Somehow, Hubbard managed to fuse together the most outlandish notions — such as going billions of years into the past to retrieve something from a galactic civilization some 80 trillion years old — and the most utterly mundane, such as how to set up a business so that the public relations and marketing and human resources departments are reporting to the right people.

But understanding these kinds of details really turns out to be useful if you want to see the bigger picture of where Scientology has been and where it’s going.

Sure, the org board looks like a strange obsession from outside Scientology, but it was an org board that is at the center of one of Scientology’s strangest mysteries.

In the summer of 2005, the man who replaced L. Ron Hubbard as church leader, David Miscavige, did an odd thing. He went somewhere without his wife, Shelly. Usually, they traveled together as a package deal: He was “C.O.B.,” for “Chairman of the Board” (of the Religious Technology Center, Scientology’s nominally controlling entity), and her title was “C.O.B. Assistant.” The two of them oversaw the movement’s many international events and expansion plans — Shelly even oversaw the 2004 auditions of actresses to choose a new mate for Tom Cruise, a process which settled on Nazanin Boniadi, a Scientologist who dated Tom from November 2004 to January 2005.

But then, in the summer of 2005, David Miscavige left Int Base near Hemet and went 90 miles west to Los Angeles, where he said he was working on the “Basics” publishing project. Our eyewitnesses who were there at the base that summer tell us it was kind of shocking to see Dave leave while Shelly stayed behind. But Shelly made herself useful. She was tired of hearing Dave complain about a project that never seemed to get finished, and that he’d end up screaming at people about.

It was an org board.

For some reason, Miscavige could never get it filled out. So while he was away, Shelly did it for him, assigning people to the various slots on the org board structure.

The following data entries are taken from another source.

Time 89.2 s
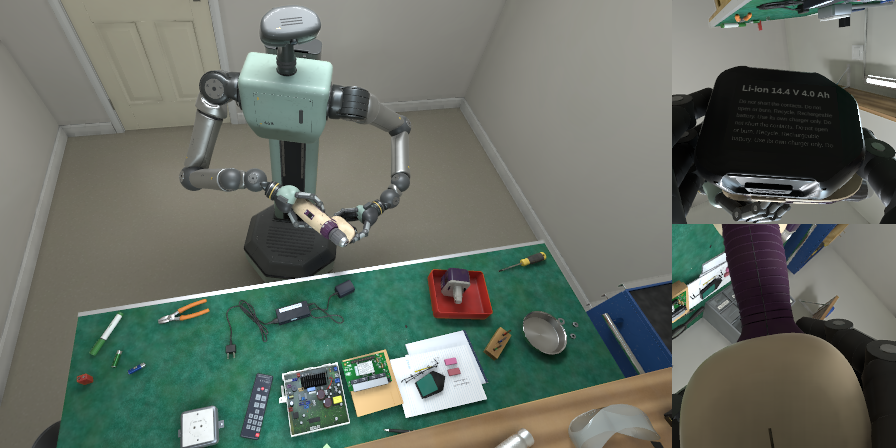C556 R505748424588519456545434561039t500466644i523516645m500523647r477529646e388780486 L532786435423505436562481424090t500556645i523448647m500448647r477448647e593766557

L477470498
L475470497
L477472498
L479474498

When he got back a few months later and saw what she had done, he blew a gasket.

(She had also had his possessions crated up so a renovation could be done to his quarters that he’d been bellyaching about. This also apparently steamed him, to find all of his stuff in crates.)

Shelly Miscavige vanished a week later. And she hasn’t been seen at a Scientology event in the eleven years since. (She was only seen publicly at the funeral for her father in the summer of 2007. And we’re taking seriously a sighting of her that happened just recently.)

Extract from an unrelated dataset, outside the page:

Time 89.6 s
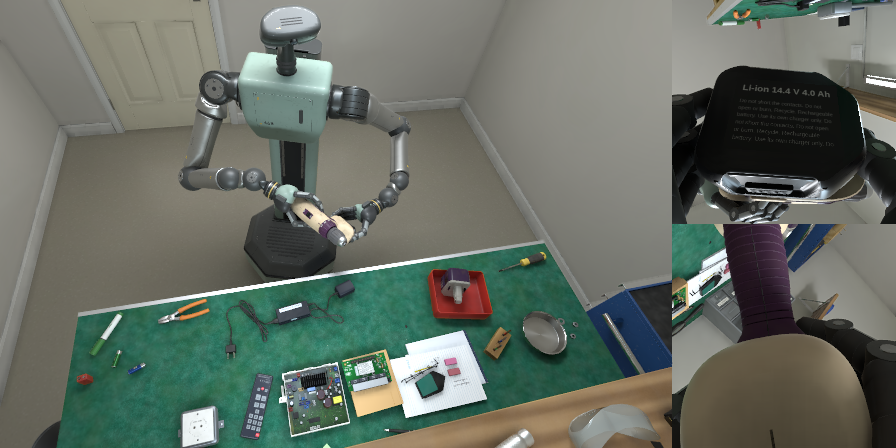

More ripples from that event: A year later, Tom Cruise and Katie Holmes were married at a castle in Italy. And one person who noticed that David Miscavige was flying solo as he served as Tom’s best man was the actress Leah Remini.

When she dared to ask about it, Cruise’s majordomo and church spokesman Tommy Davis told her she didn’t have the fucking rank even to raise the question of why Shelly wasn’t there. That night, Leah wrote up a “Knowledge Report” about Miscavige with the help of a friend back in Los Angeles over the phone. In other words, she turned in Scientology’s ultimate leader to Scientology itself.

For that act of defiance, she was later summoned to the Flag Land Base in Clearwater, Florida for three months of interrogations and thought reform, and was charged $300,000 for it. That experience, she would later write, put her on the path of leaving Scientology, which became public in July 2013.

We broke that news here at the Underground Bunker. And we’ve been reporting on Leah’s subsequent memoir and then her television series as she’s rocked the Church of Scientology like never before. And maybe none of that would have happened if Shelly Miscavige, in the summer of 2005, had not filled out an org board — a scheme for job positions that L. Ron Hubbard brought back to earth from an 80-trillion-year-old galactic civilization while he was trippin’ through his Whole Track, riding an E-meter through the cosmos.

See, if you really want to understand where Scientology has been, and where it’s going, and who it’s harmed, you really need to know something about a 1930s pulp fiction writer who somehow convinced otherwise rational human beings that he offered the certainty of past life recall and future life fulfillment, and in the process enslaved thousands.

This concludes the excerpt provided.